La explicación más probable remite al significado literal del término árabe muslim, que designa al que se
somete incondicionalmente a la voluntad de Dios, y está en el origen de las leyendas sobre el presunto
fatalismo islámico, bastante difundidas en las culturas europeas a partir de la Edad Media […] No
obstante, mientras la resignación del muslim reposa en la convicción de que la voluntad de Alá está
presente en todo momento, en el más pequeño acontecimiento, el musulmán de Auschwitz parece haber
perdido, por el contrario, cualquier forma de voluntad o conciencia (45).

A veces figura nosográfica y a veces categoría ética, límite político y concepto antropológico
alternativamente, el musulmán es un ser indefinido, en el que no sólo la humanidad, sino también la vida
vegetativa y la de relación, la fisiología y la ética, la medicina y la política, la vida y la muerte transitan
entre ellas sin solución de continuidad. Por esto su “tercer reino” es la cifra perfecta del campo, del no-
lugar donde todas las barreras entre las disciplinas se arruinan y todos los diques desbordan (49).

Esto, el que la muerte de un ser humano ya no pueda ser llamada muerte (no simplemente que haya
dejado de tener importancia –esto ya ha sucedido– sino que precisamente no pueda ser llamada con ese
nombre), es el horror especial que el musulmán introduce en el campo y que el campo introduce en el
mundo. Pero todo ello quiere decir asimismo –y es esto lo que hace que la frase de Levi sea tan terrible–
que las SS tenían razón cuando llamaban Figuren a los cadáveres. Allí donde no es posible llamar
muerte a la muerte, tampoco los cadáveres pueden ser llamados cadáveres (72).

El musulmán es el no-hombre que se presenta obstinadamente como hombre y lo humano que es


imposible disociar de lo inhumano (85).

Es entonces cuando se comprende bien la función decisiva de los campos en el sistema de la biopolítica
nazi. No sólo son el lugar de la muerte y del exterminio, sino también y sobre todo, el lugar de la
producción del musulmán, de la última sustancia biopolítica aislable en el continuum biológico.
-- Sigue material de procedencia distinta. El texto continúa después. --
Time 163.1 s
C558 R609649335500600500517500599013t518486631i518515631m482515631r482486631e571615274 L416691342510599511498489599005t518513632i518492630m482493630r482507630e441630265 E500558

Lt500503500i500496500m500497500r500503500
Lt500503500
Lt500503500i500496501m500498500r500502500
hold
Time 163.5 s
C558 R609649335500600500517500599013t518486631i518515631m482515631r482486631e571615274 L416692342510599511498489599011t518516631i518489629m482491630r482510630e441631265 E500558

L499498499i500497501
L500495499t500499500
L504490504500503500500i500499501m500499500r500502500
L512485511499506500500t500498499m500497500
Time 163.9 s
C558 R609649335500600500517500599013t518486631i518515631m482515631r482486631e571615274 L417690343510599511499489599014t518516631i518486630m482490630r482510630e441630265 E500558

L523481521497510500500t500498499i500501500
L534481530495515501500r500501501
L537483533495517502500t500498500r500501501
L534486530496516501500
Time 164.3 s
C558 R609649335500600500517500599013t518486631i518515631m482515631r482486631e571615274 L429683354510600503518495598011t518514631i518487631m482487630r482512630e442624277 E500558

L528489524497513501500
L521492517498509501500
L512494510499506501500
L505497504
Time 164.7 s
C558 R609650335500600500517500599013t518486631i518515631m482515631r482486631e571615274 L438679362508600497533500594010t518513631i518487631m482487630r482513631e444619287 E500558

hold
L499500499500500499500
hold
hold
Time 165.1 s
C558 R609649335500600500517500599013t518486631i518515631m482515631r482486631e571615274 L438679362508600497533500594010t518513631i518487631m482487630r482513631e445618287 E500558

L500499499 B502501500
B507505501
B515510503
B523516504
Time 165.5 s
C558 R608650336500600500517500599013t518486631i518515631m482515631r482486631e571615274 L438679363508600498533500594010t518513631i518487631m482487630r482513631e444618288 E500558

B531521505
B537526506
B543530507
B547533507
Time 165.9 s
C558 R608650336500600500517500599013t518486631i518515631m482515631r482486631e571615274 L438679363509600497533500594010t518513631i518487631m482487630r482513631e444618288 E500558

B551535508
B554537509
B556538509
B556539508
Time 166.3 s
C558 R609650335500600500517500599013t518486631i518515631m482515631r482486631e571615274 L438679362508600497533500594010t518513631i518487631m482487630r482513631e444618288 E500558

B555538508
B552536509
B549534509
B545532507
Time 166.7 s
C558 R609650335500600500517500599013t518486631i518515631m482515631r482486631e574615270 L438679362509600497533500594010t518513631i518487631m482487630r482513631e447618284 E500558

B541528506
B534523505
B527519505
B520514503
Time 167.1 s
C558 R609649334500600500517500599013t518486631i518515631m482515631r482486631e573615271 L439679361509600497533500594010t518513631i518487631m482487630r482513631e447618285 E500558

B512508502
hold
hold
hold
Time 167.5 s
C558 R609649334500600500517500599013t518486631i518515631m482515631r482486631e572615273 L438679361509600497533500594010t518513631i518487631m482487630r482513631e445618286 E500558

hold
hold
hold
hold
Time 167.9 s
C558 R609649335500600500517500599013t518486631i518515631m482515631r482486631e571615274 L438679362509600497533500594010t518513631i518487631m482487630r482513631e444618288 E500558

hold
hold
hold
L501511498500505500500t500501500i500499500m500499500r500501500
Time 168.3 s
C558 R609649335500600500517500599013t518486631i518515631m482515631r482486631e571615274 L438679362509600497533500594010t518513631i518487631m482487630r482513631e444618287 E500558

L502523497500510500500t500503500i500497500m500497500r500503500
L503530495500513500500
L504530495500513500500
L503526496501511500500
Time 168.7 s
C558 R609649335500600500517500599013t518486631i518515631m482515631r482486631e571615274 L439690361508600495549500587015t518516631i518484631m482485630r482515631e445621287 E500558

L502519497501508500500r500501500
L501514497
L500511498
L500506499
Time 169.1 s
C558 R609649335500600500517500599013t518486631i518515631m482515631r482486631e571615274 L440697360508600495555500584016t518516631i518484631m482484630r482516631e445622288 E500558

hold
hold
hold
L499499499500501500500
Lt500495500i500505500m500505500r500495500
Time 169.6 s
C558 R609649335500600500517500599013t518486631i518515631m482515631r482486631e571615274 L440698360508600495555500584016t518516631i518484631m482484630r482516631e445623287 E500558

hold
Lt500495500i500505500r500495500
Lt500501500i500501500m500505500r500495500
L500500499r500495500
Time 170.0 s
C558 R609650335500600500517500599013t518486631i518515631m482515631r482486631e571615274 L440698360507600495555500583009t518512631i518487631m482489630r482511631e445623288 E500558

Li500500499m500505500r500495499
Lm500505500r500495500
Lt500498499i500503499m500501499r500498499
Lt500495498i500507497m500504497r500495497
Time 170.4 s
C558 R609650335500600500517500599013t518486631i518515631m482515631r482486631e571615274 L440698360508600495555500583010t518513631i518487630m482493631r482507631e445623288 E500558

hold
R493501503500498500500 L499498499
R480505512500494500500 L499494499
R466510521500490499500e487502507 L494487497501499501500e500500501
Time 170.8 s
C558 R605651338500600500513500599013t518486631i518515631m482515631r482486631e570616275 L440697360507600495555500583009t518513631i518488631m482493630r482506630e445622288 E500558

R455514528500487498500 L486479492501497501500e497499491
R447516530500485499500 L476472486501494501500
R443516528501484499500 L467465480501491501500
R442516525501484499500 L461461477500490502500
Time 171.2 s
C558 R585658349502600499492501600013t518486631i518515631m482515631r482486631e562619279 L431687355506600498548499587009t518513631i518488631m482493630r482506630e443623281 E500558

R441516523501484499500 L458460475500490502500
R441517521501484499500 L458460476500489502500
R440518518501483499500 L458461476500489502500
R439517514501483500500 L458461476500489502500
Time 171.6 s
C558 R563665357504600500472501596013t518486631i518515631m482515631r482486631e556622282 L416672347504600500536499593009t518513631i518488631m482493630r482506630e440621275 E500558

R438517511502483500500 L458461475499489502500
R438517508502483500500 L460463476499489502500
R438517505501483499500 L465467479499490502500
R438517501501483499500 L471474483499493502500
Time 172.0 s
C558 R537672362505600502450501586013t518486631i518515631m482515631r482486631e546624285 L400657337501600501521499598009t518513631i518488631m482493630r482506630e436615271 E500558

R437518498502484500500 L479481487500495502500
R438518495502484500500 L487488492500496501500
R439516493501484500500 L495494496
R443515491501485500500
Más allá
no hay más que las cámaras de gases (89).

[…] el carácter más específico de la biopolítica del siglo veinte: no ya hacer morir ni hacer sobrevivir,
sino hacer sobrevivir. No la vida ni la muerte, sino la producción de una supervivencia modulable y
virtualmente infinita es lo que constituye la aportación decisiva del biopoder de nuestro tiempo. Se trata,
en el caso del hombre, de separar, en todo momento, la vida orgánica de la animal, lo no-humano de lo
humano, al musulmán del testigo […] La ambición suprema del biopoder es producir en un cuerpo
humano la separación absoluta del viviente y del hablante, de la zōé y el bíos, del no-hombre y del
hombre: la supervivencia (165).

VERGÜENZA
Avergonzarse significa: ser entregado a lo inasumible. Pero lo así inasumible no es algo externo, sino
que procede de nuestra misma intimidad; es decir, de lo que hay en nosotros más íntimo […] En la
vergüenza el sujeto no tiene, en consecuencia, otro contenido que la propia desubjetivación, se convierte
en testigo del propio perderse como sujeto. Este doble movimiento, a la vez de subjetivación y
desubjetivación, es la vergüenza (110).

Ésta es nada menos que el sentimiento fundamental de ser sujeto, en los dos sentidos opuestos –al menos
en apariencia– de este término: estar sometido y ser soberano. Es lo que se produce en la absoluta
concomitancia entre una subjetivación y una desubjetivación, entre un perderse y un poseerse, entre una
servidumbre y una soberanía (112).

El yo es lo que se produce como resto en el doble movimiento –activo y pasivo– de la autoafección. Por
esto la subjetividad tiene constitutivamente la forma de una subjetivación y de una desubjetivación, por
esto es, en lo íntimo, vergüenza. El rubor es ese resto que, en toda subjetivación, traiciona una
desubjetivación y, en cada desubjetivación, da testimonio de un sujeto (117).

PASIVIDAD
La pasividad, como forma de la subjetividad, está, pues, constitutivamente escindida entre un polo
puramente receptivo (el musulmán) y un polo activamente pasivo (el testigo), pero en un modo tal que
esta escisión no sale nunca de ella misma, no separa nunca del todo los dos polos, tiene siempre, al
contrario, la forma de una intimidad, de la entrega de sí a una pasividad, de un hacerse pasivo, en el que
los dos términos se distinguen y confunden a la vez (116).